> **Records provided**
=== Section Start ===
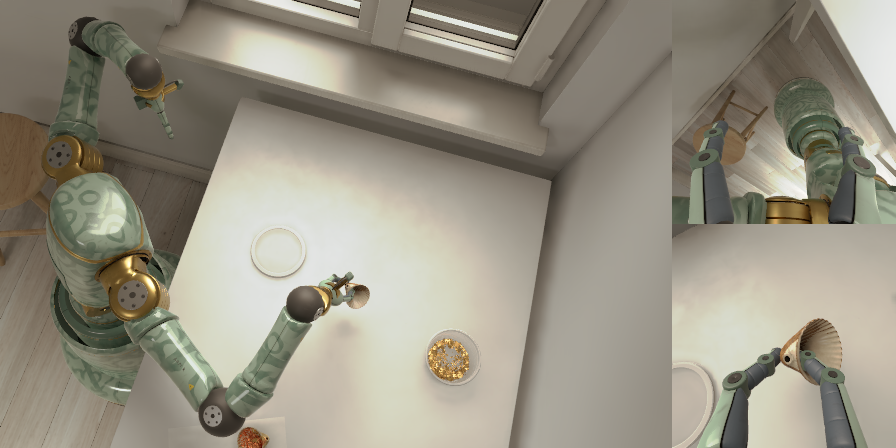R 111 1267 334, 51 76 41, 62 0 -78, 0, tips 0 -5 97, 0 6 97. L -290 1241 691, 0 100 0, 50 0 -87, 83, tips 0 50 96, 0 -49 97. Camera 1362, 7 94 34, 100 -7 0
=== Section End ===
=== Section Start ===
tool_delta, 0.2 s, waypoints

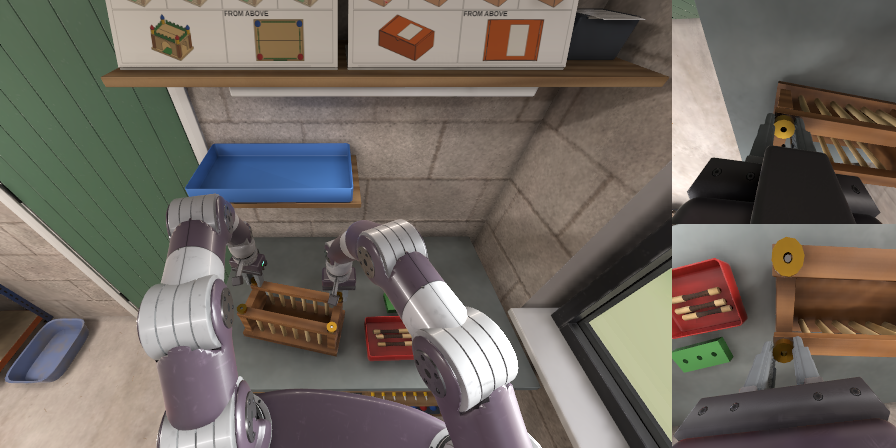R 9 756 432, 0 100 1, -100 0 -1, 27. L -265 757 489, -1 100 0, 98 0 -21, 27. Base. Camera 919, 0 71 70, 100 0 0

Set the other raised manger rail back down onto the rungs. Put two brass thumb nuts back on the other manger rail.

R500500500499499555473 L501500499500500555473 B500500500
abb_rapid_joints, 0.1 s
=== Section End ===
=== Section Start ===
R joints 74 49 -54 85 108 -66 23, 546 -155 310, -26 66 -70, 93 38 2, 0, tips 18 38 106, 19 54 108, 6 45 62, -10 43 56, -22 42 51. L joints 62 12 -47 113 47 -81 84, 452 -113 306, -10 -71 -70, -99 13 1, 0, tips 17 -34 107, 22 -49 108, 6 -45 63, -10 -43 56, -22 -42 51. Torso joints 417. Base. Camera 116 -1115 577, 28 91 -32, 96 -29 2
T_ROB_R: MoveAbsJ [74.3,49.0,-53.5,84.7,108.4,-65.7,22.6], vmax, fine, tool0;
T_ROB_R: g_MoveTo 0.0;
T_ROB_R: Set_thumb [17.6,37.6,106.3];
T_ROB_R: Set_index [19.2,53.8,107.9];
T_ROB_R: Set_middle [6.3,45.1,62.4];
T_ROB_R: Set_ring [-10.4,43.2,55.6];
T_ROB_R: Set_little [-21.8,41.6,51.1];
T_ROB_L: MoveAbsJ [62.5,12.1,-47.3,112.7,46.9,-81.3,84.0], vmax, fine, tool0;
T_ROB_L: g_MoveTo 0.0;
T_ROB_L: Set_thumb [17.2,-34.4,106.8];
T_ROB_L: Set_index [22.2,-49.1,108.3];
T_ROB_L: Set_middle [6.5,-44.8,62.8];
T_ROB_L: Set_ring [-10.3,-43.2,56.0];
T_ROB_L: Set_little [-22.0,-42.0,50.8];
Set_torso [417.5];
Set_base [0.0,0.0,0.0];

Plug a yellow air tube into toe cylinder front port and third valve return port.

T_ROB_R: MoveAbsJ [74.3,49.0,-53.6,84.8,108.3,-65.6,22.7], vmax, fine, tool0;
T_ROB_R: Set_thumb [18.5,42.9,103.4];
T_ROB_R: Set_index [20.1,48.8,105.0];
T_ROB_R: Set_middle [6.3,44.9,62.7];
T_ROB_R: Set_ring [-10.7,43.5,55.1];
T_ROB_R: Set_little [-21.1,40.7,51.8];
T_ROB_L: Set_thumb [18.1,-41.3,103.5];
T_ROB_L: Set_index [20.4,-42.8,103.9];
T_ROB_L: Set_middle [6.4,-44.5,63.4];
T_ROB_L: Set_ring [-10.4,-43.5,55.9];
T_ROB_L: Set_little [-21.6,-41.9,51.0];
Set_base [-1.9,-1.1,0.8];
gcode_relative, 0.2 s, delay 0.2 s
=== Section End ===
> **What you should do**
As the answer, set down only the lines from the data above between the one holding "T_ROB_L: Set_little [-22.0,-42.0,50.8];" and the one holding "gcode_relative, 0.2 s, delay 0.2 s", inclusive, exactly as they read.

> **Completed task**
T_ROB_L: Set_little [-22.0,-42.0,50.8];
Set_torso [417.5];
Set_base [0.0,0.0,0.0];

Plug a yellow air tube into toe cylinder front port and third valve return port.

T_ROB_R: MoveAbsJ [74.3,49.0,-53.6,84.8,108.3,-65.6,22.7], vmax, fine, tool0;
T_ROB_R: Set_thumb [18.5,42.9,103.4];
T_ROB_R: Set_index [20.1,48.8,105.0];
T_ROB_R: Set_middle [6.3,44.9,62.7];
T_ROB_R: Set_ring [-10.7,43.5,55.1];
T_ROB_R: Set_little [-21.1,40.7,51.8];
T_ROB_L: Set_thumb [18.1,-41.3,103.5];
T_ROB_L: Set_index [20.4,-42.8,103.9];
T_ROB_L: Set_middle [6.4,-44.5,63.4];
T_ROB_L: Set_ring [-10.4,-43.5,55.9];
T_ROB_L: Set_little [-21.6,-41.9,51.0];
Set_base [-1.9,-1.1,0.8];
gcode_relative, 0.2 s, delay 0.2 s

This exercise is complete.